A second set of responses would accept the erosion of individual authorship, and rethink what the social organization of scholarship would look like in their absence. Given the critique of individualism in current academic merit structures, it is tempting to welcome the end of authorship as a new form of collectivity in scholarly production. GenAI would force a form of collectivity that could ultimately enact a deeper rethinking of research. Nevertheless, several thorny problems result. For instance, given current conventions of naming and rewarding academic output, the erosion of authorship would require new ways of securing academic careers and motivating research without the individualized status it currently confers. This could require, for example, decoupling rewards from research outputs or finding ways to reward participation, service, and forms of collective contribution that are not “named” or easily quantified. Such a model would also need to find alternative ways to address responsibility and accountability for what is published and how it is published. Furthermore, it would also involve findings ways to use technologies – or develop new technologies – in which the hypercommons can be collectively organized and managed rather than using off-the-shelf solutions constructed by for-profit companies. Taking control of digital design and governance would be essential to ensuring that the hypercommons does not only draw on collective production, but reflects collective choices. Inspired by discussions of “platform cooperativism” that propose democratic responses to platform capitalism (Scholz, 2016), a democratic hypercommons would involve technologies in which the creation, training, and use of GenAI technologies, as well as the benefits of its operation, would be distributed in more transparent and fair ways.

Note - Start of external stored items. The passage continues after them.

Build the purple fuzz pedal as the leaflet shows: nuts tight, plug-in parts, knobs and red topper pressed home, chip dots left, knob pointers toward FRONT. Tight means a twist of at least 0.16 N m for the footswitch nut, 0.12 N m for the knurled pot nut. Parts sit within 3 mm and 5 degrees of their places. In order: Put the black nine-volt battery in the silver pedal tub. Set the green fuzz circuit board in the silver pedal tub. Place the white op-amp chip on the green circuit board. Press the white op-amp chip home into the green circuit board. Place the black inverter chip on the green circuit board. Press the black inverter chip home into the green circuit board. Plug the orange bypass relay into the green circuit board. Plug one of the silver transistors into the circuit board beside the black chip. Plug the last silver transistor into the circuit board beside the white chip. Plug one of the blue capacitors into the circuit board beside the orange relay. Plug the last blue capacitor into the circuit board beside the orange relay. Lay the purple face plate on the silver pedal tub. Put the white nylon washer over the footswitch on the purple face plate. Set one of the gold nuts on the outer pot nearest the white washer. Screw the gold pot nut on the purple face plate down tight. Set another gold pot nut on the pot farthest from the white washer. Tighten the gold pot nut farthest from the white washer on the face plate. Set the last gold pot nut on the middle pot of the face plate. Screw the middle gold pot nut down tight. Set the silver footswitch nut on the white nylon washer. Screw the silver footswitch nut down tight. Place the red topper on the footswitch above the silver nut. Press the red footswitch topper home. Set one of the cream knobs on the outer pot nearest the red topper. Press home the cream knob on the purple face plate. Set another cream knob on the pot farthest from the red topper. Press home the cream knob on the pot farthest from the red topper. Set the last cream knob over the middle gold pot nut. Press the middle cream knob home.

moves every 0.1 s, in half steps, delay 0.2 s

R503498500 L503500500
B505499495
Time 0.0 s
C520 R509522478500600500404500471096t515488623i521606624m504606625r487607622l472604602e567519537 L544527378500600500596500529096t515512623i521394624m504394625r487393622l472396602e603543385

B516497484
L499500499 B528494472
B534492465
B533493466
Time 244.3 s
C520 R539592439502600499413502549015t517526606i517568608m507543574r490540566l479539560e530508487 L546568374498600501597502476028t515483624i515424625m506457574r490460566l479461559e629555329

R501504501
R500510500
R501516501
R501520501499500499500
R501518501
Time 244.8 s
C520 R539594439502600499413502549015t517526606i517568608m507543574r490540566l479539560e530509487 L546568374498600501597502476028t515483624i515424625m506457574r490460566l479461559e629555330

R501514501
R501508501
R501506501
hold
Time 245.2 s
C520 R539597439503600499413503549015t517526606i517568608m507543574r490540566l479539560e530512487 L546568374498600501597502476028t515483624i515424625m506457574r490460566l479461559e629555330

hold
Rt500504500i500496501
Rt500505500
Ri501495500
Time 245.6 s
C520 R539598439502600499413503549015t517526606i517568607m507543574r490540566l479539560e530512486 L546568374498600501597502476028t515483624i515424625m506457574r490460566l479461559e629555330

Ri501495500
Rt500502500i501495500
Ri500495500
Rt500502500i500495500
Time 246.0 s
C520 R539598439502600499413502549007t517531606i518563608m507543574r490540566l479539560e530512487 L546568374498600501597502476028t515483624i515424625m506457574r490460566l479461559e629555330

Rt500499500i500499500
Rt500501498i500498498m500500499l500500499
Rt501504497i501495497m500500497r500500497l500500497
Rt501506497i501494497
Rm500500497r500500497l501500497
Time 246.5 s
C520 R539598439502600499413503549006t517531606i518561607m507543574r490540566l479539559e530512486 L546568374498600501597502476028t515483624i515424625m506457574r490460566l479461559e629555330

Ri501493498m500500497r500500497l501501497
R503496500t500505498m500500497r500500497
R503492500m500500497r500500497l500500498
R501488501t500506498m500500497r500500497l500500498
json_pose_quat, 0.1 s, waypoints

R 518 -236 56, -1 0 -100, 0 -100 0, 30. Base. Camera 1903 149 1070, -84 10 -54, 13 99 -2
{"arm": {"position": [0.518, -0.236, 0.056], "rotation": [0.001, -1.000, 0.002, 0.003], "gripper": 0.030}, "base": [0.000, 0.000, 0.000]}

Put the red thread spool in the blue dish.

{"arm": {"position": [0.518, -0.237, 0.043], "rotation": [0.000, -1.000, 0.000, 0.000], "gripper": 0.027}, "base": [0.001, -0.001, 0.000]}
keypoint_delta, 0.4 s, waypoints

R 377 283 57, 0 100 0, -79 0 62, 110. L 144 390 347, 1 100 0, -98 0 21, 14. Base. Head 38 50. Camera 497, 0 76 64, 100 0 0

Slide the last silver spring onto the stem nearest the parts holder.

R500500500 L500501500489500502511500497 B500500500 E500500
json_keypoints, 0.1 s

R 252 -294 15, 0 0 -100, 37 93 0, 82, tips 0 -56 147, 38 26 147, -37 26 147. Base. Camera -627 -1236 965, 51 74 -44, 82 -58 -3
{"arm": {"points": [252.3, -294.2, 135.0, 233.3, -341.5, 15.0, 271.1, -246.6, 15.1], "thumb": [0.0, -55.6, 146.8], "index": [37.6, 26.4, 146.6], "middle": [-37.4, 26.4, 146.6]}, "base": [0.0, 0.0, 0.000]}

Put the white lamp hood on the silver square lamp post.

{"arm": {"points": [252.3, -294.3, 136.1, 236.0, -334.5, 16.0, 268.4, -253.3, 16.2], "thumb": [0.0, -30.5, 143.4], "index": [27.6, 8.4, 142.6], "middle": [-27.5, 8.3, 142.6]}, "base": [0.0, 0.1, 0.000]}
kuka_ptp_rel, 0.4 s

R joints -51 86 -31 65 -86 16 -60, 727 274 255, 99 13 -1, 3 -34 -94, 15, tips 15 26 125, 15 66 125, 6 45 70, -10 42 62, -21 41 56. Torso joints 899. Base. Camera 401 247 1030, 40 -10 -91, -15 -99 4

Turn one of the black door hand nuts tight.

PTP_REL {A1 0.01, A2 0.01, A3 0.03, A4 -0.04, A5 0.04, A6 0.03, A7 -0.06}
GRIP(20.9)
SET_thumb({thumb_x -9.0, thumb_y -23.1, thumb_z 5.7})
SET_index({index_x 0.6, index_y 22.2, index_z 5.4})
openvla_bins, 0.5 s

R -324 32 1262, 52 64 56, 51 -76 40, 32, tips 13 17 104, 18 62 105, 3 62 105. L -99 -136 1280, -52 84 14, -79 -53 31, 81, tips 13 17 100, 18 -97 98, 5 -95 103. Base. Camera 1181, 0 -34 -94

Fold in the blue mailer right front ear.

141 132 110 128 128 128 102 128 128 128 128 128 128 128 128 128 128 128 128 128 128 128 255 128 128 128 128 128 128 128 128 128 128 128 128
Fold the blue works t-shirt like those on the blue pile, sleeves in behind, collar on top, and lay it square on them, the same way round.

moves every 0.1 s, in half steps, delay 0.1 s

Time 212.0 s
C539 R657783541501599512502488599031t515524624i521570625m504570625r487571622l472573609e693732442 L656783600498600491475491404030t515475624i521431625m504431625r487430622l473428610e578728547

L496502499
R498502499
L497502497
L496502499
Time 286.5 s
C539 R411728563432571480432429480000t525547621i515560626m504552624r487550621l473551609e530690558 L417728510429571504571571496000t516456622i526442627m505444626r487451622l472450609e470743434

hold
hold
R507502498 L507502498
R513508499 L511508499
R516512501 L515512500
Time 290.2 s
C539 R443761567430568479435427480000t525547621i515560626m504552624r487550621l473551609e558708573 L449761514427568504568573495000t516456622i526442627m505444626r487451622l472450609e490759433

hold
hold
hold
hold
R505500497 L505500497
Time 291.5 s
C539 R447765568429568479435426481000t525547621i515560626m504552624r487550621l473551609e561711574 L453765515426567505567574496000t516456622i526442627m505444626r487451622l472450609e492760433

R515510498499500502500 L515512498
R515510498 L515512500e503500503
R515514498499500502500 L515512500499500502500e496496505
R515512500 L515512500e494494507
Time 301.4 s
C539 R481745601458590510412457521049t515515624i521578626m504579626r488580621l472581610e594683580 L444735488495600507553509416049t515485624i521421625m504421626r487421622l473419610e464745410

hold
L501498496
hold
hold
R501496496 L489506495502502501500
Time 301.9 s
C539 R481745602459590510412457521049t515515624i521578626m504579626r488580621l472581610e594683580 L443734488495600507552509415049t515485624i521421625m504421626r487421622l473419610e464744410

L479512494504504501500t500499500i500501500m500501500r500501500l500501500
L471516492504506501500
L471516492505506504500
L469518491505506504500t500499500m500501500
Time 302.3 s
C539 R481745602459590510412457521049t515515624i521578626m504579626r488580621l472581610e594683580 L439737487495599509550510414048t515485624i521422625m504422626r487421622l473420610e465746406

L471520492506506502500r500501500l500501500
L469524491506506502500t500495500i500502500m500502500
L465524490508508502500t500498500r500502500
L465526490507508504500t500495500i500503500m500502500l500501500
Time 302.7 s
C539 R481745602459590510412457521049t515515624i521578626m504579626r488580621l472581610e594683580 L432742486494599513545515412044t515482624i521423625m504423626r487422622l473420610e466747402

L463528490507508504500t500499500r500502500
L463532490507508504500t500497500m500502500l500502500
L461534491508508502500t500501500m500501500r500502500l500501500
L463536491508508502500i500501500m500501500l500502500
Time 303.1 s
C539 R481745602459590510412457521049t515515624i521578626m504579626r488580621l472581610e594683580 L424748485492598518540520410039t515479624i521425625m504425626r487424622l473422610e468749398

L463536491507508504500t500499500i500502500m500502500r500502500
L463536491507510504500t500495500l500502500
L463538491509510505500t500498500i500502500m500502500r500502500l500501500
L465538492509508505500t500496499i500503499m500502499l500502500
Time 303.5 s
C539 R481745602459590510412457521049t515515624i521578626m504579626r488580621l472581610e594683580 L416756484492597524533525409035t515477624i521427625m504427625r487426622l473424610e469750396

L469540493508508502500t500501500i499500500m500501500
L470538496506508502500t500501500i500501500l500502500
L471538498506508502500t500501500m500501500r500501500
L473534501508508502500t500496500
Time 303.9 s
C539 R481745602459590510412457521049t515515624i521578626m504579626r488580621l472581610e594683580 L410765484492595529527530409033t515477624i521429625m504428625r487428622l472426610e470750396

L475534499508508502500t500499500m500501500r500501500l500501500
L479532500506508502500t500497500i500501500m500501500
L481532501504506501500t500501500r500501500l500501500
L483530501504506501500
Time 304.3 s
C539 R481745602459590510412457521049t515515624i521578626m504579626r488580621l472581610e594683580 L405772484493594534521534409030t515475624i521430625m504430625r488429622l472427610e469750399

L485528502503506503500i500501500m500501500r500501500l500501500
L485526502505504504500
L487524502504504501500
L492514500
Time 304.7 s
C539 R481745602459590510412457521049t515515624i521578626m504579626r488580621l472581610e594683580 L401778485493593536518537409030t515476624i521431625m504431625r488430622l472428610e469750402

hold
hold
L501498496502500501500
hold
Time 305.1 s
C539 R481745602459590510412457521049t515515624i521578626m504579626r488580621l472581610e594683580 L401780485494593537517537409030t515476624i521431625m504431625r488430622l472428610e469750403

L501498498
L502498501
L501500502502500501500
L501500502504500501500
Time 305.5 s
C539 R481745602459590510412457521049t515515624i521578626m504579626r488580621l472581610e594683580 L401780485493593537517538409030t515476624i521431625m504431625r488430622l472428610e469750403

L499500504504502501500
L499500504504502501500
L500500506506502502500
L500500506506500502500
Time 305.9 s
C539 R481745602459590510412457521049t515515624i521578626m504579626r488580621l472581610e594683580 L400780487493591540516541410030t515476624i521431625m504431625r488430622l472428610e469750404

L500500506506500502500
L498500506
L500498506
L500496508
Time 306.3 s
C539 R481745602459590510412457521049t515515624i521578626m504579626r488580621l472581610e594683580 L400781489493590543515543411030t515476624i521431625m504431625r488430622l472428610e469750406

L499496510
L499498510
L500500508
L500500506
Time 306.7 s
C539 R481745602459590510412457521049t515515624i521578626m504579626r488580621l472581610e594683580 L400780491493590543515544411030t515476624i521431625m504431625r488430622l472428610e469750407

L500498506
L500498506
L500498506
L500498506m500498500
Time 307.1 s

Business ethics scholarship is far from an adequate scholarly response on either of these two fronts; early in the discussion around GenAI, scholars are largely on the back foot in devising post-hoc responses to a new status quo of GenAI. The risk of this situation is to reproduce the worst of both worlds – a collectively produced data hypercommons and technologies devised in opacity by large corporations that are trained in exploitative and non-transparent conditions (Lindebaum et al., 2023). In this scenario, collective inputs into the hypercommons are leveraged for individual gain by scholars attaching their names to outputs, with the distribution of gains from such platforms flowing freely to unaccountable for-profit companies. Continuing in this direction would retain a semblance of authorship as an illusion that masks the de facto exploitation of distributed actors. Both individual responsibilization and collective recognition are compromised in this scenario. In response, new ways of thinking the scholarly collective, and the individual scholar within it, are increasingly necessary. Faced with a problem beyond the scope of a single essay, we can only go so far as to indicate the ethical imperative to rethink moral agency in such a scenario. Some version of relocating moral agency, between researchers and the communities within which they operate, is the direction that this ethical discussion should take. We expect that the Journal of Business Ethics will be one of the forums in which this discussion will develop and thus have provided some preliminary thoughts on the direction it may take.